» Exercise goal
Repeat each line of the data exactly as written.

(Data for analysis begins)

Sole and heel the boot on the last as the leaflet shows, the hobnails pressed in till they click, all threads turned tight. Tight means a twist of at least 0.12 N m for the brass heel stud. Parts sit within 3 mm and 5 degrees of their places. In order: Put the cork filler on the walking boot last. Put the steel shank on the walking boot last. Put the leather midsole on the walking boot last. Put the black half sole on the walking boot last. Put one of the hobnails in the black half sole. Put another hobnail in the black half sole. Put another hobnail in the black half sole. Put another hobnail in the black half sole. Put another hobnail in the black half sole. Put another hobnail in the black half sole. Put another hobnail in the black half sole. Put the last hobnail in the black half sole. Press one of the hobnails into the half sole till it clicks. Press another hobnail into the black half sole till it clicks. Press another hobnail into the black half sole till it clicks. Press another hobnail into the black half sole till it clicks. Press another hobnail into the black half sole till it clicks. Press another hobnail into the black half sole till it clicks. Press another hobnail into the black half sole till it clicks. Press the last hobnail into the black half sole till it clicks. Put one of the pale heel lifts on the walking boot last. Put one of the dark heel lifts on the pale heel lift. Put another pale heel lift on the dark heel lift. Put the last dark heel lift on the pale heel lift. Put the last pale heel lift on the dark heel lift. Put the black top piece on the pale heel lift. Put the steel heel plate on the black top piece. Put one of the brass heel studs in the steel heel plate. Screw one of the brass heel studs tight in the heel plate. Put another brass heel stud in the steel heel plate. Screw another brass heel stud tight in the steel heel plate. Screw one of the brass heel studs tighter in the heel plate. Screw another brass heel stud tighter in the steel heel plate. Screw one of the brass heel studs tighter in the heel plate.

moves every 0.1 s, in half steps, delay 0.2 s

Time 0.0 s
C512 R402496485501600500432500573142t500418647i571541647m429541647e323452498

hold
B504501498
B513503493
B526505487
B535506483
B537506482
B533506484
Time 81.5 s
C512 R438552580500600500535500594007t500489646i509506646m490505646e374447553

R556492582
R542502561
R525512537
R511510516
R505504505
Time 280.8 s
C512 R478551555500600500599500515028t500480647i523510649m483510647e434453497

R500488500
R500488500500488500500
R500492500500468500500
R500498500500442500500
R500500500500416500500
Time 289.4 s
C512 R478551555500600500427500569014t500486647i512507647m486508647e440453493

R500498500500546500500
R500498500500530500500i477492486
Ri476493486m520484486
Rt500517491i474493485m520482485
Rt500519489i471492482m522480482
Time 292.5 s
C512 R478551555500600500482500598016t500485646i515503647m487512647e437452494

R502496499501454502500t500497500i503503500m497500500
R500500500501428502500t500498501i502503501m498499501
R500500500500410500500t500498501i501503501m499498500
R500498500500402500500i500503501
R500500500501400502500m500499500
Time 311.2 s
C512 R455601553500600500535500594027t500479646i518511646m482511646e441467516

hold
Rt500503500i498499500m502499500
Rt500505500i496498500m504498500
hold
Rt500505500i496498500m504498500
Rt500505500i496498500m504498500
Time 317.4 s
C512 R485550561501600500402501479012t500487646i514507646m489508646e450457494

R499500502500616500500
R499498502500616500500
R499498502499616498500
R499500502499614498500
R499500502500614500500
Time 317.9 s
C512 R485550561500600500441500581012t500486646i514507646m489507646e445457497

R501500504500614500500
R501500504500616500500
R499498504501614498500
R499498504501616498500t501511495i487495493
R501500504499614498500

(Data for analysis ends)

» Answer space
Sole and heel the boot on the last as the leaflet shows, the hobnails pressed in till they click, all threads turned tight. Tight means a twist of at least 0.12 N m for the brass heel stud. Parts sit within 3 mm and 5 degrees of their places. In order: Put the cork filler on the walking boot last. Put the steel shank on the walking boot last. Put the leather midsole on the walking boot last. Put the black half sole on the walking boot last. Put one of the hobnails in the black half sole. Put another hobnail in the black half sole. Put another hobnail in the black half sole. Put another hobnail in the black half sole. Put another hobnail in the black half sole. Put another hobnail in the black half sole. Put another hobnail in the black half sole. Put the last hobnail in the black half sole. Press one of the hobnails into the half sole till it clicks. Press another hobnail into the black half sole till it clicks. Press another hobnail into the black half sole till it clicks. Press another hobnail into the black half sole till it clicks. Press another hobnail into the black half sole till it clicks. Press another hobnail into the black half sole till it clicks. Press another hobnail into the black half sole till it clicks. Press the last hobnail into the black half sole till it clicks. Put one of the pale heel lifts on the walking boot last. Put one of the dark heel lifts on the pale heel lift. Put another pale heel lift on the dark heel lift. Put the last dark heel lift on the pale heel lift. Put the last pale heel lift on the dark heel lift. Put the black top piece on the pale heel lift. Put the steel heel plate on the black top piece. Put one of the brass heel studs in the steel heel plate. Screw one of the brass heel studs tight in the heel plate. Put another brass heel stud in the steel heel plate. Screw another brass heel stud tight in the steel heel plate. Screw one of the brass heel studs tighter in the heel plate. Screw another brass heel stud tighter in the steel heel plate. Screw one of the brass heel studs tighter in the heel plate.

moves every 0.1 s, in half steps, delay 0.2 s

Time 0.0 s
C512 R402496485501600500432500573142t500418647i571541647m429541647e323452498

hold
B504501498
B513503493
B526505487
B535506483
B537506482
B533506484
Time 81.5 s
C512 R438552580500600500535500594007t500489646i509506646m490505646e374447553

R556492582
R542502561
R525512537
R511510516
R505504505
Time 280.8 s
C512 R478551555500600500599500515028t500480647i523510649m483510647e434453497

R500488500
R500488500500488500500
R500492500500468500500
R500498500500442500500
R500500500500416500500
Time 289.4 s
C512 R478551555500600500427500569014t500486647i512507647m486508647e440453493

R500498500500546500500
R500498500500530500500i477492486
Ri476493486m520484486
Rt500517491i474493485m520482485
Rt500519489i471492482m522480482
Time 292.5 s
C512 R478551555500600500482500598016t500485646i515503647m487512647e437452494

R502496499501454502500t500497500i503503500m497500500
R500500500501428502500t500498501i502503501m498499501
R500500500500410500500t500498501i501503501m499498500
R500498500500402500500i500503501
R500500500501400502500m500499500
Time 311.2 s
C512 R455601553500600500535500594027t500479646i518511646m482511646e441467516

hold
Rt500503500i498499500m502499500
Rt500505500i496498500m504498500
hold
Rt500505500i496498500m504498500
Rt500505500i496498500m504498500
Time 317.4 s
C512 R485550561501600500402501479012t500487646i514507646m489508646e450457494

R499500502500616500500
R499498502500616500500
R499498502499616498500
R499500502499614498500
R499500502500614500500
Time 317.9 s
C512 R485550561500600500441500581012t500486646i514507646m489507646e445457497

R501500504500614500500
R501500504500616500500
R499498504501614498500
R499498504501616498500t501511495i487495493
R501500504499614498500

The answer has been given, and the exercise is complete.